5. The End-to-End Data Flow
A typical interaction follows this sequence:
- User submits a prompt on the Front-End.
- The Front-End sends a request to the
/run-agentendpoint on the Back-End API. - The Back-End authenticates the request, retrieves the user’s session, and invokes the Agent Core with the prompt.
- The Agent Core begins its execution loop, generating a stream of events (e.g.,
thought,tool_start,tool_end,final_answer). - For each event, the Agent Core sends it back to the Back-End.
- The Back-End immediately streams that event to the Front-End.
- The Front-End receives the event and updates the UI accordingly.
- This continues until the agent completes its task.
6. Example Technology Stack
While the pattern is technology-agnostic, here is a common and powerful stack used to build such applications:
- Front-End: Next.js (React framework) with a UI library like Tailwind CSS.
- Back-End: FastAPI (Python web framework) for its speed and asynchronous capabilities.
- Agent Core:
- Orchestrator: LangGraph for managing the stateful agent loop.
- LLM: OpenAI’s GPT-4 or Anthropic’s Claude 3.

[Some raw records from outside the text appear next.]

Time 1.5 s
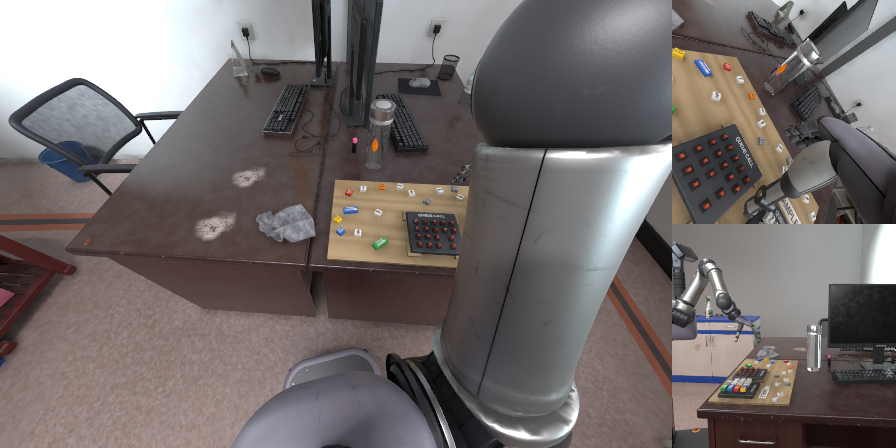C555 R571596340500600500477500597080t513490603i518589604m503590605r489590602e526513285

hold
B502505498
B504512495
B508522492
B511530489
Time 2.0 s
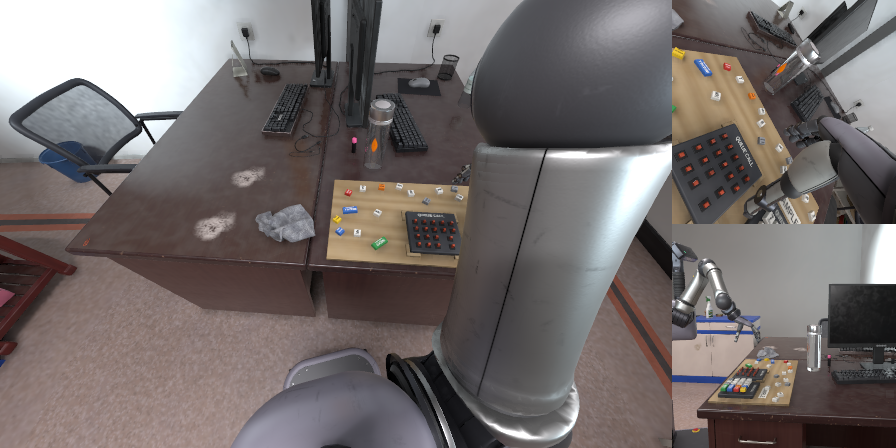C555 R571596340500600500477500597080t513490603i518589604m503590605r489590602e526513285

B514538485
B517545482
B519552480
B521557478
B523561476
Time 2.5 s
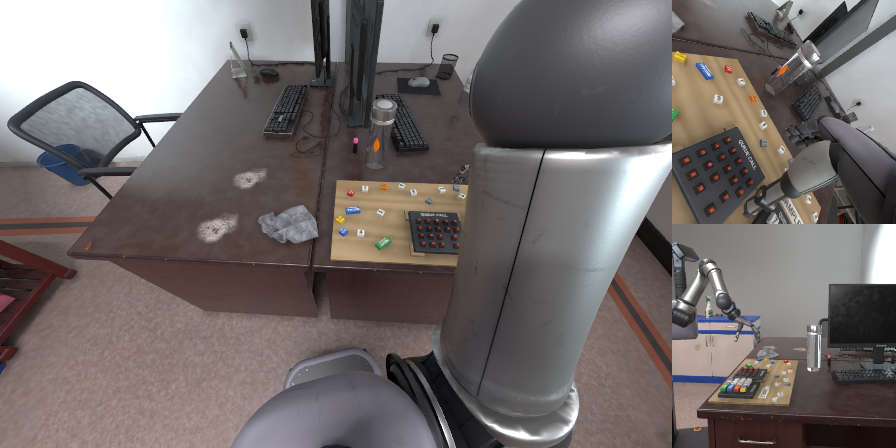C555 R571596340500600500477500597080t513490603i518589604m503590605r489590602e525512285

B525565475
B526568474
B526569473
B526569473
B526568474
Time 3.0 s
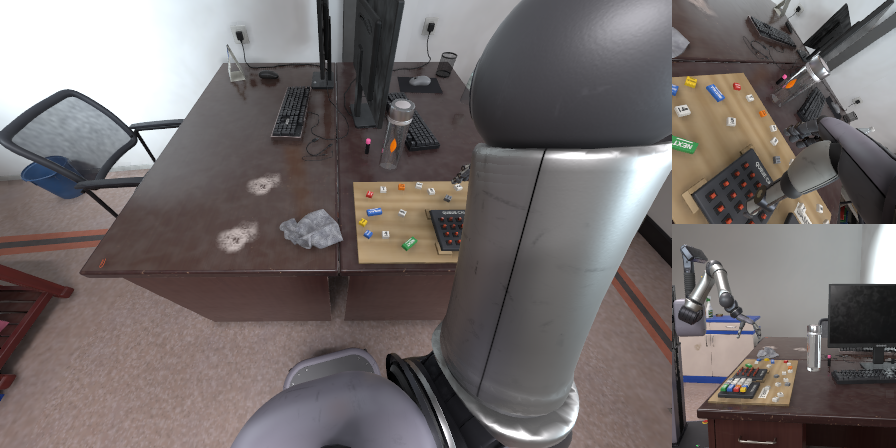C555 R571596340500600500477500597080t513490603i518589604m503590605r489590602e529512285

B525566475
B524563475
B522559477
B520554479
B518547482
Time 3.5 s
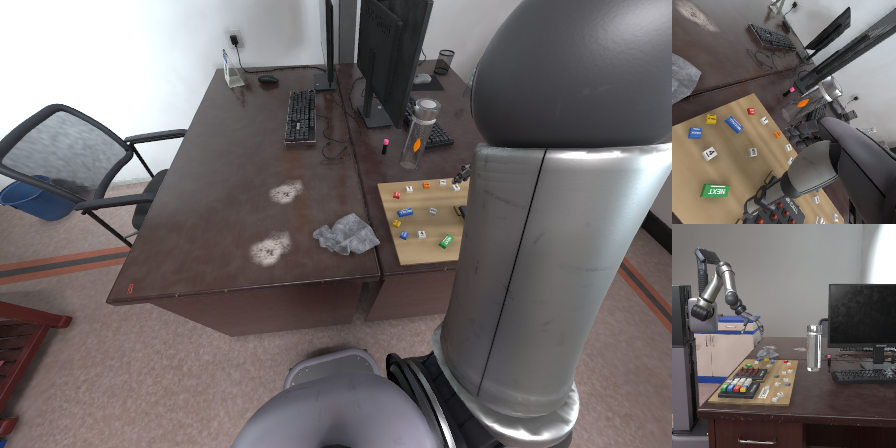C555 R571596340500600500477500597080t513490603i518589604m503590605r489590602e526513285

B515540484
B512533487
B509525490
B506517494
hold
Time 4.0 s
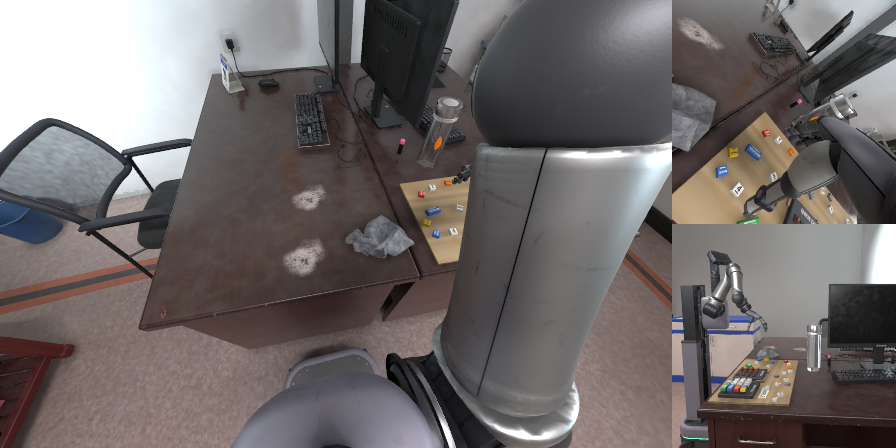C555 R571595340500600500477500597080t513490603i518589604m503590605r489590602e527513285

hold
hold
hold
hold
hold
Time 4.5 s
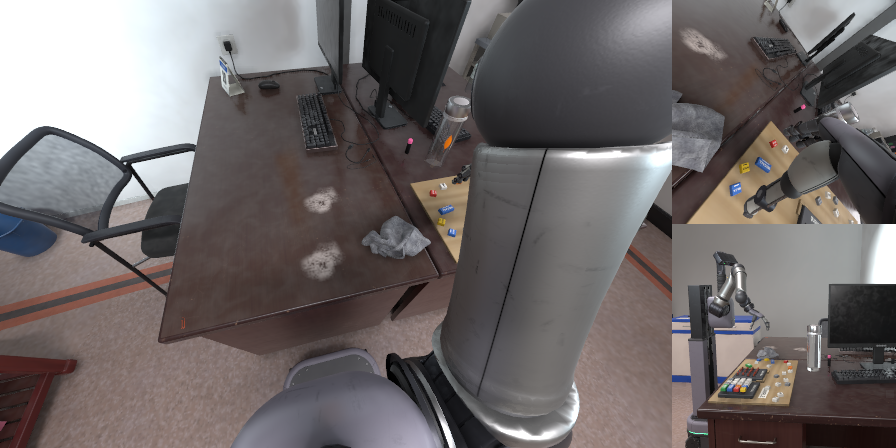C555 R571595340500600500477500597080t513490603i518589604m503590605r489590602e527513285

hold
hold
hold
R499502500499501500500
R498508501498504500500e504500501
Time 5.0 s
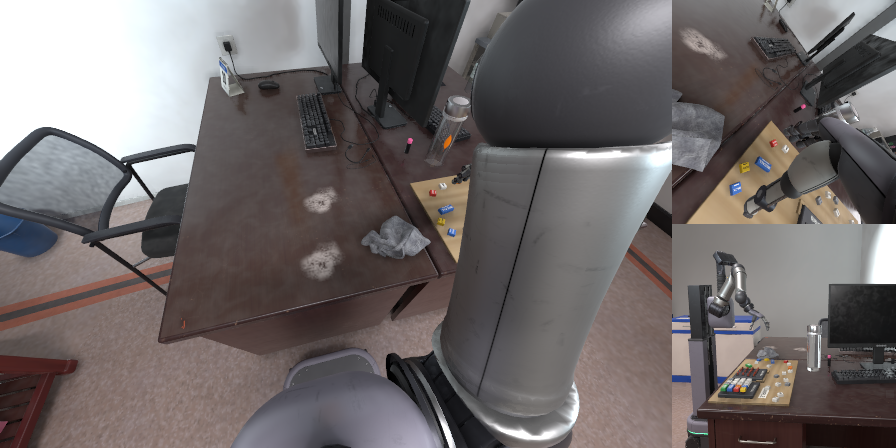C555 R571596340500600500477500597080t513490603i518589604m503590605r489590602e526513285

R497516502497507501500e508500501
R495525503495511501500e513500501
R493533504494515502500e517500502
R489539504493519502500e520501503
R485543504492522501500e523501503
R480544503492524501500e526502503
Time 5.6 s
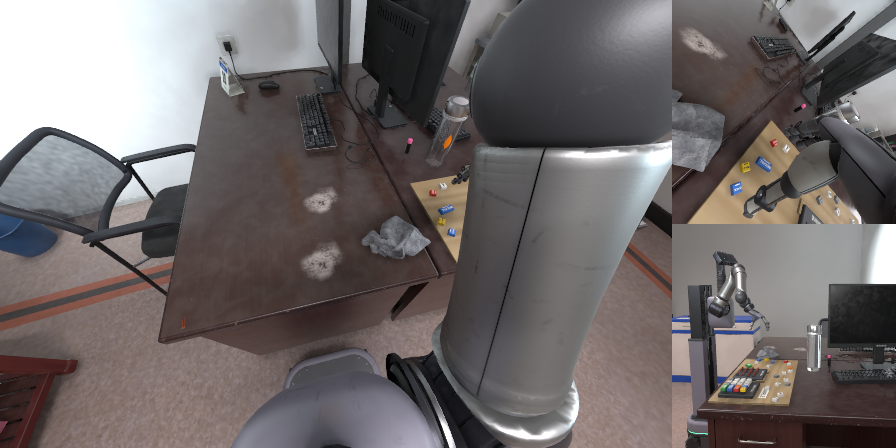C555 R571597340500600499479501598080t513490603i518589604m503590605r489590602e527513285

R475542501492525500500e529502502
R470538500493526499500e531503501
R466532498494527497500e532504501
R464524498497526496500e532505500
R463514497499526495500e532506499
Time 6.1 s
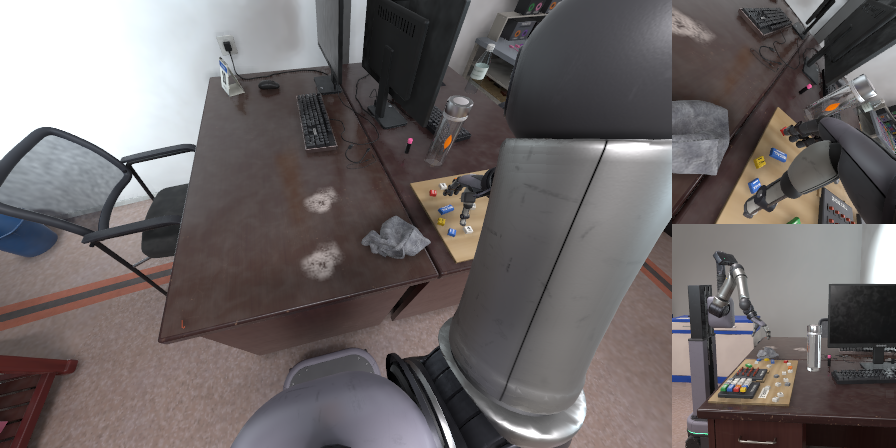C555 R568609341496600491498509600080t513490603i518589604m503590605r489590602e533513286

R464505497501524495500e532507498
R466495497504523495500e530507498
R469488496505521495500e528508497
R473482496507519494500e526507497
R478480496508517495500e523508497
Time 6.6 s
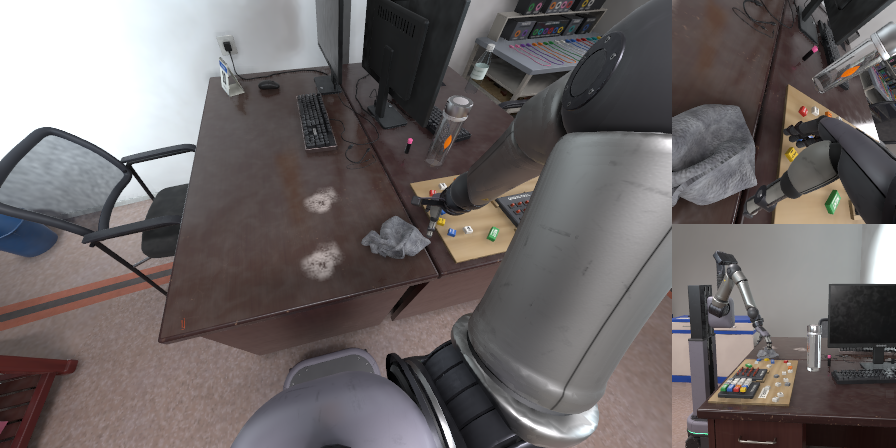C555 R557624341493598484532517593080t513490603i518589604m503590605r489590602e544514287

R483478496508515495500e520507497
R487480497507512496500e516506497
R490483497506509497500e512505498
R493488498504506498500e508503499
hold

- Memory: ChromaDB or Pinecone for vector-based memory.
7. Key Takeaways
- Decoupling is Key: A robust agent application separates its UI (Front-End), its server logic (Back-End), and its reasoning engine (Agent Core).
- Security is paramount: Never expose API keys or other secrets in the front-end. The back-end’s primary role is to act as a secure intermediary.
- Streaming is the Standard: A good agent UI provides real-time visibility into the agent’s thought process through streaming. This builds user trust and makes the system feel more interactive.
- This Architecture is Generic: This pattern provides a solid foundation for any interactive agent application, regardless of the specific frameworks or LLMs used.